On Sat, 2008-05-31 at 16:26 -0500, Leonardo Uribe wrote:
> Hi Simon
>
> The cases (a) and (b) are used on tomahawk, (b) seems like an abstract
> pattern (all classes implementing b on tomahawk starts with
> AbstractXXXX).
>
> The cases (a) and (c) are used on myfaces core.
>
> One example of (b) is this:
>
> /*
> * @JSFComponent
> * name = "t:checkbox"
> * class = "org.apache.myfaces.custom.checkbox.HtmlCheckbox"
> * superClass =
> "org.apache.myfaces.custom.checkbox.AbstractHtmlCheckbox"
> * tagClass = "org.apache.myfaces.custom.checkbox.HtmlCheckboxTag"
> */
> public abstract class AbstractHtmlCheckbox
> extends UIComponentBase implements UserRoleAware
> {
> }
>
> Please look that the superclass is the hand written class.
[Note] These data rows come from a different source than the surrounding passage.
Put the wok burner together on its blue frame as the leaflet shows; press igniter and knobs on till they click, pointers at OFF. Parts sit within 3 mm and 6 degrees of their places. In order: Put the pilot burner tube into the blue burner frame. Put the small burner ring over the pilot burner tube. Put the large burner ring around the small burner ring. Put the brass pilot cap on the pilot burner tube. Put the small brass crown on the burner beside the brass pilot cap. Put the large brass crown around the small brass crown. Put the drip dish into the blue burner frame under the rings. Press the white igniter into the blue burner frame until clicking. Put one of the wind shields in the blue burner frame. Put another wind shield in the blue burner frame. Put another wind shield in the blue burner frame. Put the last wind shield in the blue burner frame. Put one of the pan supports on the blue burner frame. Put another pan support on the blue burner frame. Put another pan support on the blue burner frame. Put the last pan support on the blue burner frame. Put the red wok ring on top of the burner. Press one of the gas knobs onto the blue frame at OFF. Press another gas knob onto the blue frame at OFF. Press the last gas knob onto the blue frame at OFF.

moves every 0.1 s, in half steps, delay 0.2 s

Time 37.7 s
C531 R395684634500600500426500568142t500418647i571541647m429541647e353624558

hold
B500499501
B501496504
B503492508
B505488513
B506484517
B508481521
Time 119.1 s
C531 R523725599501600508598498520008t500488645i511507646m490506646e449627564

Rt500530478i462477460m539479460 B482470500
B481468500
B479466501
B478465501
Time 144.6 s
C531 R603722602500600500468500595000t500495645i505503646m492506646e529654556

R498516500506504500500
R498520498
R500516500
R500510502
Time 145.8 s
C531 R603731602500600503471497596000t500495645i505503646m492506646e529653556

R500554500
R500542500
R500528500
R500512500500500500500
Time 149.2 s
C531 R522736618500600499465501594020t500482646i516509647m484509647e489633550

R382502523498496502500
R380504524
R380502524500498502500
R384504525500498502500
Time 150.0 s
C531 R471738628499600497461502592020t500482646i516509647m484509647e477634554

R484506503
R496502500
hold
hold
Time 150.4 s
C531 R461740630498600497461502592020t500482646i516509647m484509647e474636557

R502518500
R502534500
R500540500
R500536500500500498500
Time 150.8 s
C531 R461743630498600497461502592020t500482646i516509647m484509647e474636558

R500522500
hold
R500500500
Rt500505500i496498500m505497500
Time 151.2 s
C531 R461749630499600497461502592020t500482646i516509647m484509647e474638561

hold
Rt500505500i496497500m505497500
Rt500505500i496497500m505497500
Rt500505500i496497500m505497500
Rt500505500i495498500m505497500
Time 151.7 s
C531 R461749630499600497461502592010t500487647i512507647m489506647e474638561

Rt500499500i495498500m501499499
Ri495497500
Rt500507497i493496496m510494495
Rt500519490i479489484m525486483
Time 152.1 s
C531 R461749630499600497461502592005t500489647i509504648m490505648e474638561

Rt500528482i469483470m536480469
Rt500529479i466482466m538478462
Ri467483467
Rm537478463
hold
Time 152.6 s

The
> attribute class (or clazz on annotations) refers the class to be
> generated. This plugin checks on the paths defined by the user (max 2
> default src/main/java) if the file exists. If this is true, then not
> generate, if is true generate.
Ok.
I would have thought that this would work the other way around, ie the
user would set superClass to enable the "template" mode, and otherwise a
subclass would be generated.
It seems a little odd to me that to generate a class that subclasses the
annotated class, it has to repeat its own type in the superClass
property.
Actually, when using "template" mode, is the superClass always the class
that is the parent of the annotated class? If so, then why not have a
setting
template="true"
and do away with the superClass attribute completely?
By the way, what does the JSFComponent.parent attribute do?